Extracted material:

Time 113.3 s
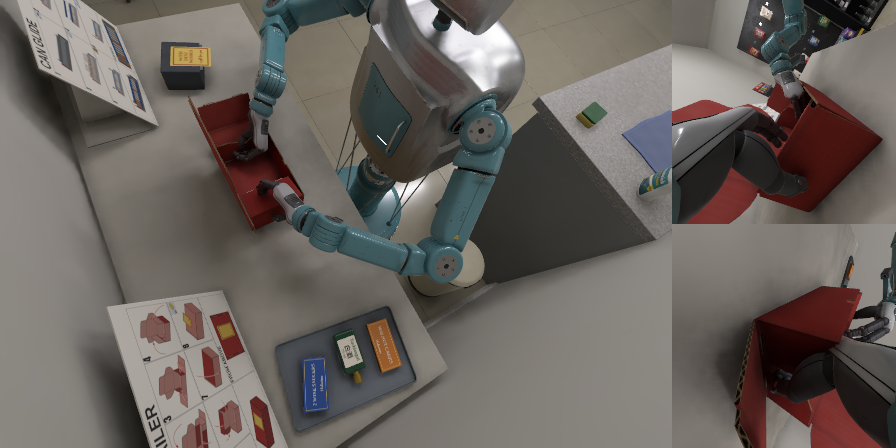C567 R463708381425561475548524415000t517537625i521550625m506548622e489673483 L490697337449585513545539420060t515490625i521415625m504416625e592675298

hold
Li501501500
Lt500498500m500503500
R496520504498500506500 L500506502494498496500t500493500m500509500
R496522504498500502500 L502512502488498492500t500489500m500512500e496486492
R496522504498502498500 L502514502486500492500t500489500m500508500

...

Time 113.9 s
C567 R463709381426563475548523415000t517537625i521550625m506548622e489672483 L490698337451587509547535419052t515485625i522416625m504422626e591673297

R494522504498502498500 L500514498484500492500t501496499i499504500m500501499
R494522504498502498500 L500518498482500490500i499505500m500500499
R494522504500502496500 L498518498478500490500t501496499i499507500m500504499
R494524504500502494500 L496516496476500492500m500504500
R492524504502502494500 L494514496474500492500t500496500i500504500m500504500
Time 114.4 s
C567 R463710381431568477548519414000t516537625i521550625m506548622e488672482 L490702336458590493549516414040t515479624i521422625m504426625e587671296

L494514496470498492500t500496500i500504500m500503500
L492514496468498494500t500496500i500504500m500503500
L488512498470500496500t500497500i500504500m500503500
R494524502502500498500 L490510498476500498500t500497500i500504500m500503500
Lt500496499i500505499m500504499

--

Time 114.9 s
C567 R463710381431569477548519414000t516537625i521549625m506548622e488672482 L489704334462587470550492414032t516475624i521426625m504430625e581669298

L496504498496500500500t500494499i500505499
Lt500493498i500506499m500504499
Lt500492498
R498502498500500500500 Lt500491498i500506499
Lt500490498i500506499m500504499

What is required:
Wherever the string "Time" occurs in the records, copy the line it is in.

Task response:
Time 113.3 s
Time 113.9 s
Time 114.4 s
Time 114.9 s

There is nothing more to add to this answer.